Прилетает кукушка – крыловская птица.
Ничего не пророчит и выглядит куцо:
понимает, что в пифии вряд ли годится.

Лист кленовый без слова расстанется с веткой
и к ногам упадет, словно приз лотереи,
и напомнит об осени, желтой и ветхой,
и стране, где неплохо живется евреям.

Но пока ещё лето горит бесшабашно,
без единого пятнышка синяя сфера.
Поменяться бы с кем-то судьбой баш на баш, но
это сделка плохая, по сути – афера.

Дальше – больше: река как подобие Леты
и гора – слепок той, где Сизиф тащит камень.
Сядь под ней, отдохни и пиши триолеты.
Все равно все друзья назовут их стишками.

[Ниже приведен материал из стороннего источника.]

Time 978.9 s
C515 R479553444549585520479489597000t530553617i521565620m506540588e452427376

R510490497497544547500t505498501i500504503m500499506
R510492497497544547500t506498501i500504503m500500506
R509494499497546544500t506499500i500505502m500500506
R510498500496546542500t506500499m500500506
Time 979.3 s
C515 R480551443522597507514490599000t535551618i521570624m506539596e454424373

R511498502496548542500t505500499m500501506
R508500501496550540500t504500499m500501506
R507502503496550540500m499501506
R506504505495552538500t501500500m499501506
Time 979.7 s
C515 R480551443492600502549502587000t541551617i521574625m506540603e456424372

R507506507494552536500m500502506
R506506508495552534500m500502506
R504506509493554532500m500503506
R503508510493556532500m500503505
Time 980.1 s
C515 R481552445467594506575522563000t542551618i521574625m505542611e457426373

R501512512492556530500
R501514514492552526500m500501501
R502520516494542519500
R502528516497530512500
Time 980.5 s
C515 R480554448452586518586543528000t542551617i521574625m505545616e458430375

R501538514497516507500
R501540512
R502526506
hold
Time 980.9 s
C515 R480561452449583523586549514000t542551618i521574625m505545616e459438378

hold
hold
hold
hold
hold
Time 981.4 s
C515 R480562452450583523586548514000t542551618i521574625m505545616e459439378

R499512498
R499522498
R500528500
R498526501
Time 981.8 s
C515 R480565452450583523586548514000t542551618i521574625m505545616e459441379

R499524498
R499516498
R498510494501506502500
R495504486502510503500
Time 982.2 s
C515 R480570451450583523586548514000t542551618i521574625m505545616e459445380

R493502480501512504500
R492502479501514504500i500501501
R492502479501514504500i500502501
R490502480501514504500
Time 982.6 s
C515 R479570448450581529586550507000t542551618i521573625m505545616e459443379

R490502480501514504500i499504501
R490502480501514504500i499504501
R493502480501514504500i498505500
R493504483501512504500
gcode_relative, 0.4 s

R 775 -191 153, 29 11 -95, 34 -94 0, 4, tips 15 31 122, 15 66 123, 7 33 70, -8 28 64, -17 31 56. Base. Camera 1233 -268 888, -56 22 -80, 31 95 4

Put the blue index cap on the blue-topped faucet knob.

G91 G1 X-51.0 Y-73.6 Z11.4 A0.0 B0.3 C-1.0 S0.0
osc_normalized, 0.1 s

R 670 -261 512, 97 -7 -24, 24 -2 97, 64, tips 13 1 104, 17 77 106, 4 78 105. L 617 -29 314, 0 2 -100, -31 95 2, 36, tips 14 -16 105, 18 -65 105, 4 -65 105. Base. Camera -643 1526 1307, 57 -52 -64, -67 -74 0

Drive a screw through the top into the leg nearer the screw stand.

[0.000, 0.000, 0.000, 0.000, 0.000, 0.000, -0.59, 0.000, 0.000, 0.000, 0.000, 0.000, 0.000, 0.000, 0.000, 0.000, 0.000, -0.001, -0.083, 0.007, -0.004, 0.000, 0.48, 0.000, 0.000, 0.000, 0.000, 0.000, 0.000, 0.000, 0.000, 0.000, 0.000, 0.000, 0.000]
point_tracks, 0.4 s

А снаружи гуляет-поет себе быдло.
Разве важно, какого наречья и масти?
Поглядишь на него, чертыхнешься: «Обрыдло!»
Да уже не спастись от подобной напасти.

Но пока предо мной не открылся тот ящик,
обращаюсь с тоской: «Неужели, Всевышний,
никогда не дождаться чудес настоящих?»
— Были, были, голубчик, да только все вышли.









Жара -- 38

День обычный. Жара – тридцать восемь.
Воздух жжет, словно пламя костра.
Заблудилась в песках наших осень,
листопада глухая пора.

Не спеши обвинить в плагиате,
не спускай на меня всех собак.
Ну, случайно ошибся в цитате.
Знаю, знаю – Борис Пастернак!

Полыхает жара, как Горыныч.
Что ей дата на календаре?
Тут и сам бы Борис Леонидыч
перепутал, где ямб, где хорей.


Помнишь росные травы-муравы,
волчий вой на вечерней заре?
Сочинял вирши мальчик кудрявый
про багрянец лесов в октябре.

Так зачем нам искать в речке броду?
Мир закончен, как спелая гроздь.
Над поэтом в любую погоду
изливается болдинский дождь.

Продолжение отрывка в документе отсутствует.